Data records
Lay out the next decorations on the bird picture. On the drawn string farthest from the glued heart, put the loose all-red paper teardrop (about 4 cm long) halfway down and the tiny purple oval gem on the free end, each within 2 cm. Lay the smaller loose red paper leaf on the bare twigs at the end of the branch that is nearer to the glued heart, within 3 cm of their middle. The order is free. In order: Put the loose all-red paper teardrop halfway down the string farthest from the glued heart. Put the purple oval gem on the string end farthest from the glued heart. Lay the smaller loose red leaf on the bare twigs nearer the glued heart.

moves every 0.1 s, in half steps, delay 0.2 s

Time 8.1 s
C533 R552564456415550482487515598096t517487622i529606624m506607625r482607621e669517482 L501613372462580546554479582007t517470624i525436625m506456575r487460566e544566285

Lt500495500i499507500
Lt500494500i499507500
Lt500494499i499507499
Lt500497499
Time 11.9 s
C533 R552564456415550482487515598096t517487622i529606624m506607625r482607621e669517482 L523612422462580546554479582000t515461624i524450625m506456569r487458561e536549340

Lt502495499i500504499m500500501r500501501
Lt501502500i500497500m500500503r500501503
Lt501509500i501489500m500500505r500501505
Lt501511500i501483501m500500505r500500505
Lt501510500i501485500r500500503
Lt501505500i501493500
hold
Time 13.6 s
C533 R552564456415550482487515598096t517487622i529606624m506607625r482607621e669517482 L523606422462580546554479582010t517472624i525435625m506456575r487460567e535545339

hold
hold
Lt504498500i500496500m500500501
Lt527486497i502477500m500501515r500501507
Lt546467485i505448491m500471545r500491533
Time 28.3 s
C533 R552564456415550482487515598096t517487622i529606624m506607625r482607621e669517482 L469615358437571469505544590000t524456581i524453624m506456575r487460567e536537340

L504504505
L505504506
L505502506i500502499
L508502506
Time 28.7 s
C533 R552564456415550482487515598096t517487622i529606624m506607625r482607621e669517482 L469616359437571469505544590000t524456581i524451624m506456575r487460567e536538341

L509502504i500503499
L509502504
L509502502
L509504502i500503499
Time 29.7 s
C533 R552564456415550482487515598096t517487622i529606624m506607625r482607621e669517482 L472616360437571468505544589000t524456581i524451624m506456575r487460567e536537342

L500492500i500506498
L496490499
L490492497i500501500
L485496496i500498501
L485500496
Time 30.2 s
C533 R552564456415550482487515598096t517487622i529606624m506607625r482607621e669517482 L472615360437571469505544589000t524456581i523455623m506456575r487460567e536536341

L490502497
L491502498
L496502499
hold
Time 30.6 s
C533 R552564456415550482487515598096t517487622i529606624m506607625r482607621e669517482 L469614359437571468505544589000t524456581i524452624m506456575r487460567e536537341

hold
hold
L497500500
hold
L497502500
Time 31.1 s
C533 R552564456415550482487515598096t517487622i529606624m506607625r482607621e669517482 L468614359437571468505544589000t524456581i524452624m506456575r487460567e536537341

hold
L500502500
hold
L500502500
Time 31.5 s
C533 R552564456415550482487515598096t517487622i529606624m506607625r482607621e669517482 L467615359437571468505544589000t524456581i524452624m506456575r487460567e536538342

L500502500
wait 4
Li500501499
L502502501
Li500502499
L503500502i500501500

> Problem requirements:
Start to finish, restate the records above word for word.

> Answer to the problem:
Lay out the next decorations on the bird picture. On the drawn string farthest from the glued heart, put the loose all-red paper teardrop (about 4 cm long) halfway down and the tiny purple oval gem on the free end, each within 2 cm. Lay the smaller loose red paper leaf on the bare twigs at the end of the branch that is nearer to the glued heart, within 3 cm of their middle. The order is free. In order: Put the loose all-red paper teardrop halfway down the string farthest from the glued heart. Put the purple oval gem on the string end farthest from the glued heart. Lay the smaller loose red leaf on the bare twigs nearer the glued heart.

moves every 0.1 s, in half steps, delay 0.2 s

Time 8.1 s
C533 R552564456415550482487515598096t517487622i529606624m506607625r482607621e669517482 L501613372462580546554479582007t517470624i525436625m506456575r487460566e544566285

Lt500495500i499507500
Lt500494500i499507500
Lt500494499i499507499
Lt500497499
Time 11.9 s
C533 R552564456415550482487515598096t517487622i529606624m506607625r482607621e669517482 L523612422462580546554479582000t515461624i524450625m506456569r487458561e536549340

Lt502495499i500504499m500500501r500501501
Lt501502500i500497500m500500503r500501503
Lt501509500i501489500m500500505r500501505
Lt501511500i501483501m500500505r500500505
Lt501510500i501485500r500500503
Lt501505500i501493500
hold
Time 13.6 s
C533 R552564456415550482487515598096t517487622i529606624m506607625r482607621e669517482 L523606422462580546554479582010t517472624i525435625m506456575r487460567e535545339

hold
hold
Lt504498500i500496500m500500501
Lt527486497i502477500m500501515r500501507
Lt546467485i505448491m500471545r500491533
Time 28.3 s
C533 R552564456415550482487515598096t517487622i529606624m506607625r482607621e669517482 L469615358437571469505544590000t524456581i524453624m506456575r487460567e536537340

L504504505
L505504506
L505502506i500502499
L508502506
Time 28.7 s
C533 R552564456415550482487515598096t517487622i529606624m506607625r482607621e669517482 L469616359437571469505544590000t524456581i524451624m506456575r487460567e536538341

L509502504i500503499
L509502504
L509502502
L509504502i500503499
Time 29.7 s
C533 R552564456415550482487515598096t517487622i529606624m506607625r482607621e669517482 L472616360437571468505544589000t524456581i524451624m506456575r487460567e536537342

L500492500i500506498
L496490499
L490492497i500501500
L485496496i500498501
L485500496
Time 30.2 s
C533 R552564456415550482487515598096t517487622i529606624m506607625r482607621e669517482 L472615360437571469505544589000t524456581i523455623m506456575r487460567e536536341

L490502497
L491502498
L496502499
hold
Time 30.6 s
C533 R552564456415550482487515598096t517487622i529606624m506607625r482607621e669517482 L469614359437571468505544589000t524456581i524452624m506456575r487460567e536537341

hold
hold
L497500500
hold
L497502500
Time 31.1 s
C533 R552564456415550482487515598096t517487622i529606624m506607625r482607621e669517482 L468614359437571468505544589000t524456581i524452624m506456575r487460567e536537341

hold
L500502500
hold
L500502500
Time 31.5 s
C533 R552564456415550482487515598096t517487622i529606624m506607625r482607621e669517482 L467615359437571468505544589000t524456581i524452624m506456575r487460567e536538342

L500502500
wait 4
Li500501499
L502502501
Li500502499
L503500502i500501500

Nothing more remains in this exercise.